Der Autor beschreibt die Folgen von vierzig Jahren »Fürsorgestaat«, verweist auf ein »tiefsitzendes Bevaterungsbedürfnis« des einstigen DDR-Volkes, und er skizziert den heutigen linken »Gerechtigkeitspopulismus« der Linkspartei, der freilich einen verstehbaren Anlass hat im Widerstand »gegen den allfälligen Gruppenegoismus unserer Zwei-Drittel-Gesellschaft«. Erich Loests Roman »Es geht seinen Gang« wird betrachtet: Darin habe sich der Antiheld entschieden, »unten zu bleiben, weil er sich oben gewissenlos verhalten müsste«.
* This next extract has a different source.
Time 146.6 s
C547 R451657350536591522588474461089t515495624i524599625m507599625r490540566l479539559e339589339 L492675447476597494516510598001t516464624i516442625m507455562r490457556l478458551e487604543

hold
Dieser Essay ist der vielleicht schonungsloseste: Die Rede geht von »Zuchtmeistern der roten Diktatur«, von »Spitzensport und Spitzelsport«, vom »Nasenring einer Vormundschaftspartei«, vom Staat »der Hundestaffeln« - Schorlemmer ist, wie gesagt, grundsätzlich ein Gutwilliger, ein Gutmeinender, ein Guthandelnder, aber er ist auch einer, der weiß: Nach bestimmten Erfahrungen kann es Erlösung nicht geben. Man kann bittere Erfahrung nicht abgeben, sie nicht weggeben, man kann sie aber weitergeben. Weitergeben, indem man sie als Besitz verteidigt. Und schon wächst ein Schatten nach. »Gott lässt dem Menschen die Wahl, ob er seinen guten oder seinen bösen Engeln folgen will.« Heißt es im Text über die Tagebücher von Max Frisch. Ein lakonisch großer Satz über die Frage, ob man sich am Feuer der Freiheit wärmen oder verbrennen will.
Das gute Buch, so Schorlemmer, braucht Empfehlung. Das ist nicht identisch mit Bestsellerlisten. Er singt ein schönes Lied auf die Gilde der Buchhändler. Und als Pfarrer rückt er naturgemäß den Selbstauftrag jedes Dichters in unmittelbare Nähe zum Religiösen. Gott ist schließlich die Zusammenfassung all dessen, was dem ohnmächtigen, schwachen Menschen fehlt. Just dies ist der Fundus auch aller Literatur, die vom Fleisch ausgeht. »Die Worte der Weisen sind wie Stacheln und wie eingeschlagene Nägel.«
Friedrich Schorlemmer: WORTmacht und MACHTworte - eine Eloge auf die Leselust. Radius Verlag Stuttgart. 144 S., geb.,14 €.